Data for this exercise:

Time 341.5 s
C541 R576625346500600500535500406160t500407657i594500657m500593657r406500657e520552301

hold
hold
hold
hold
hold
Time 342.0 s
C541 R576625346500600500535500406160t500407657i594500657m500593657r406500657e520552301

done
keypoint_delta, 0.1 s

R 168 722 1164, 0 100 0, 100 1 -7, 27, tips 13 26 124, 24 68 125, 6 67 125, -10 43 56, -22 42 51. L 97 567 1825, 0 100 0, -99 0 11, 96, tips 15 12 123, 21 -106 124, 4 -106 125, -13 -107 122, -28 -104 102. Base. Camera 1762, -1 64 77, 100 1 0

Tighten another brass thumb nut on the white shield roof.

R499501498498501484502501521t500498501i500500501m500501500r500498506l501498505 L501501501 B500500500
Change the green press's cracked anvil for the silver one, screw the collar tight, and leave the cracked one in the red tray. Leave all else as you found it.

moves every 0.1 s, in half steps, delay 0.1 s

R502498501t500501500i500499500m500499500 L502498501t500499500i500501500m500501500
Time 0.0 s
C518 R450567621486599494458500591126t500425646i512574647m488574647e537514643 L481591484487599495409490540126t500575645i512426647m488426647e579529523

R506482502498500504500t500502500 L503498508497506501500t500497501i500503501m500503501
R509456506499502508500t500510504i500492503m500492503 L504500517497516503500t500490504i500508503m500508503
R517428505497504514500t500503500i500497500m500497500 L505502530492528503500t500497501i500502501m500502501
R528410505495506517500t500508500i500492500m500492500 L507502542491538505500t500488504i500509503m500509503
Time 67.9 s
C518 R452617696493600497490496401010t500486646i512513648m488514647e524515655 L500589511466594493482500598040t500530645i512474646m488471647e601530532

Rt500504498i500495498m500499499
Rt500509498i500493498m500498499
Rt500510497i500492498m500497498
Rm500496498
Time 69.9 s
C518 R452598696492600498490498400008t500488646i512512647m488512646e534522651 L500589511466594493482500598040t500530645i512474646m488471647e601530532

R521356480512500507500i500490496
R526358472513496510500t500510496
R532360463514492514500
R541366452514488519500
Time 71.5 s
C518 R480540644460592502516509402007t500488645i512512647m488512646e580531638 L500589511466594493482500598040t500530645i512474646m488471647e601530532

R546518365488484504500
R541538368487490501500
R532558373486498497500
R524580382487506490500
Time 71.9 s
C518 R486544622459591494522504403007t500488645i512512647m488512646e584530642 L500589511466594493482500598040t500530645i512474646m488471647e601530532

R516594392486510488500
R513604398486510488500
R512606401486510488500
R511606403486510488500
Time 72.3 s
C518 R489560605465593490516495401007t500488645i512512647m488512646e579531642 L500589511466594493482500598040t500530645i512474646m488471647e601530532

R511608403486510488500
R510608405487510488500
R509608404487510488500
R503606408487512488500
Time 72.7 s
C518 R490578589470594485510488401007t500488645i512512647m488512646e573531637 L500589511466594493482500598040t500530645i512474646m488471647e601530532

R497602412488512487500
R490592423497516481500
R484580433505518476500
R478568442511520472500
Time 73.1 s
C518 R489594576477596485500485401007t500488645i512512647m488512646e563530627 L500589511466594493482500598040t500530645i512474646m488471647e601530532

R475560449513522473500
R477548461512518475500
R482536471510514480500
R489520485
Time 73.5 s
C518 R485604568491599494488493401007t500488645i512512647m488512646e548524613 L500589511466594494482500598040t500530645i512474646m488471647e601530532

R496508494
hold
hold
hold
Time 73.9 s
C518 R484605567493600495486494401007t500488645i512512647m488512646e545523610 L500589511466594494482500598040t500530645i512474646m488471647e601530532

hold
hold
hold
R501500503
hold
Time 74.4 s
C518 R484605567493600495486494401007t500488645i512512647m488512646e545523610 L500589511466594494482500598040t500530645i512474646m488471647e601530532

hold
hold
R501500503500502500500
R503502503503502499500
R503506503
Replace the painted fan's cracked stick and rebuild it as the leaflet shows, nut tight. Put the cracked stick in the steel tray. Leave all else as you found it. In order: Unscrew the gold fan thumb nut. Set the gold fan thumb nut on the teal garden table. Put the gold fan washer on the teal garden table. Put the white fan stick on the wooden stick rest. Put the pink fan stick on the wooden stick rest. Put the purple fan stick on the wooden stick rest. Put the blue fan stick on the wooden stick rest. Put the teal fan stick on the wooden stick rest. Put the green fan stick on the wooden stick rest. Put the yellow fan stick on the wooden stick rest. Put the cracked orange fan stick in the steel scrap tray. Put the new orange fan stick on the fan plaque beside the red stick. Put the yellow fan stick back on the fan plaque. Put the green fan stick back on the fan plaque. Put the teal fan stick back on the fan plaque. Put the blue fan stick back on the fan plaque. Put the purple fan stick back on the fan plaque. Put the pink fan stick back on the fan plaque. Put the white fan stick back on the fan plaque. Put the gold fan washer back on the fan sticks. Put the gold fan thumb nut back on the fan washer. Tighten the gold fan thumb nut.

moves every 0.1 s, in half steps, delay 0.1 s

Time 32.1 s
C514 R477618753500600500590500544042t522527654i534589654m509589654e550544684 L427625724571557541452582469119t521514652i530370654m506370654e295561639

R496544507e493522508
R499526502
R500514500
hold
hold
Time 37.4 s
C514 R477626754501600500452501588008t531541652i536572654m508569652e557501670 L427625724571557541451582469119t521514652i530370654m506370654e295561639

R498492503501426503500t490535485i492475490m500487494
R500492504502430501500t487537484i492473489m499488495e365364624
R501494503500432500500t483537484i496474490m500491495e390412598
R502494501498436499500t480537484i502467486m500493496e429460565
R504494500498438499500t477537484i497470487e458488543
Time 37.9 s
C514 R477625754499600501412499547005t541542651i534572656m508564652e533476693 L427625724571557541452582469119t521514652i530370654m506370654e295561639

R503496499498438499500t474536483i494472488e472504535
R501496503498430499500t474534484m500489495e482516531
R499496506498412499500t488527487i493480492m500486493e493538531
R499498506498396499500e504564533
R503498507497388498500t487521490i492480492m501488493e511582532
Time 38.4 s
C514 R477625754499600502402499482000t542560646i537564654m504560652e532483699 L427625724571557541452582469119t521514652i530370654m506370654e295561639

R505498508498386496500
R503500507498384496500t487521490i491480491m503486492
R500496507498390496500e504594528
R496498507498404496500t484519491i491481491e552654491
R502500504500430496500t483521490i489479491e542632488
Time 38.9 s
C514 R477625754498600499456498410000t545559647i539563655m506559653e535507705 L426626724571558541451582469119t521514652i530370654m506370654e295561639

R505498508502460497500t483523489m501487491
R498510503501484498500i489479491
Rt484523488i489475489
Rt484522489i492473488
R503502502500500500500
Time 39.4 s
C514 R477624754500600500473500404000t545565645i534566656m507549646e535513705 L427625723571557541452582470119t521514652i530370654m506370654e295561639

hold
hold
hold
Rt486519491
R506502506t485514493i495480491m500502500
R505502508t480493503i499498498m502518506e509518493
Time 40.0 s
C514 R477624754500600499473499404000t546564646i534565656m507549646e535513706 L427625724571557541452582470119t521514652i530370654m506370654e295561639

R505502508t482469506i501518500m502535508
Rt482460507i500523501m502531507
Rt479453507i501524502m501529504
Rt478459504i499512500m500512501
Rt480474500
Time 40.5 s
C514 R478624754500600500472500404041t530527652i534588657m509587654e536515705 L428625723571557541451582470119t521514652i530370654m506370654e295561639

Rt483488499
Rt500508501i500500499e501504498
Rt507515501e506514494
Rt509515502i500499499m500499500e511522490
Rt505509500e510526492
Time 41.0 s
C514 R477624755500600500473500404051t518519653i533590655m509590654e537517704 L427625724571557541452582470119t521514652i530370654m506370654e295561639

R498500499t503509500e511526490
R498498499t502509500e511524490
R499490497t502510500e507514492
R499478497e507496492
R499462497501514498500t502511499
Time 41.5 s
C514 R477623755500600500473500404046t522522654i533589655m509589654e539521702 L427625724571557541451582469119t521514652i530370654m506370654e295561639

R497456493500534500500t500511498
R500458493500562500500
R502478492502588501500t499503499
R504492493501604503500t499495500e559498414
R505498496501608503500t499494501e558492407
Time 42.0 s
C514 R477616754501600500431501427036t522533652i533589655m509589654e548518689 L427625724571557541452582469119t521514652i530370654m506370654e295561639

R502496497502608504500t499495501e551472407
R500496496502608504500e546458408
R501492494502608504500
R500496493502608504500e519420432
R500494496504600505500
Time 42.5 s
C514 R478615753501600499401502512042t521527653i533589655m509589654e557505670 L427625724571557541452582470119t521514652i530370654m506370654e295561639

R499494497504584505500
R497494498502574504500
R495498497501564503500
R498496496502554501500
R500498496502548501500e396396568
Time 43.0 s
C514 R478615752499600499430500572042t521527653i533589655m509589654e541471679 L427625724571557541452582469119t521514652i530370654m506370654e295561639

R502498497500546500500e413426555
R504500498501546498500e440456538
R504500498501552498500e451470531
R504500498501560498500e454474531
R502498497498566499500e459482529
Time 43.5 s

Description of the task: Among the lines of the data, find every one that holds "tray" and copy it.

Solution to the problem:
Change the green press's cracked anvil for the silver one, screw the collar tight, and leave the cracked one in the red tray. Leave all else as you found it.
Replace the painted fan's cracked stick and rebuild it as the leaflet shows, nut tight. Put the cracked stick in the steel tray. Leave all else as you found it. In order: Unscrew the gold fan thumb nut. Set the gold fan thumb nut on the teal garden table. Put the gold fan washer on the teal garden table. Put the white fan stick on the wooden stick rest. Put the pink fan stick on the wooden stick rest. Put the purple fan stick on the wooden stick rest. Put the blue fan stick on the wooden stick rest. Put the teal fan stick on the wooden stick rest. Put the green fan stick on the wooden stick rest. Put the yellow fan stick on the wooden stick rest. Put the cracked orange fan stick in the steel scrap tray. Put the new orange fan stick on the fan plaque beside the red stick. Put the yellow fan stick back on the fan plaque. Put the green fan stick back on the fan plaque. Put the teal fan stick back on the fan plaque. Put the blue fan stick back on the fan plaque. Put the purple fan stick back on the fan plaque. Put the pink fan stick back on the fan plaque. Put the white fan stick back on the fan plaque. Put the gold fan washer back on the fan sticks. Put the gold fan thumb nut back on the fan washer. Tighten the gold fan thumb nut.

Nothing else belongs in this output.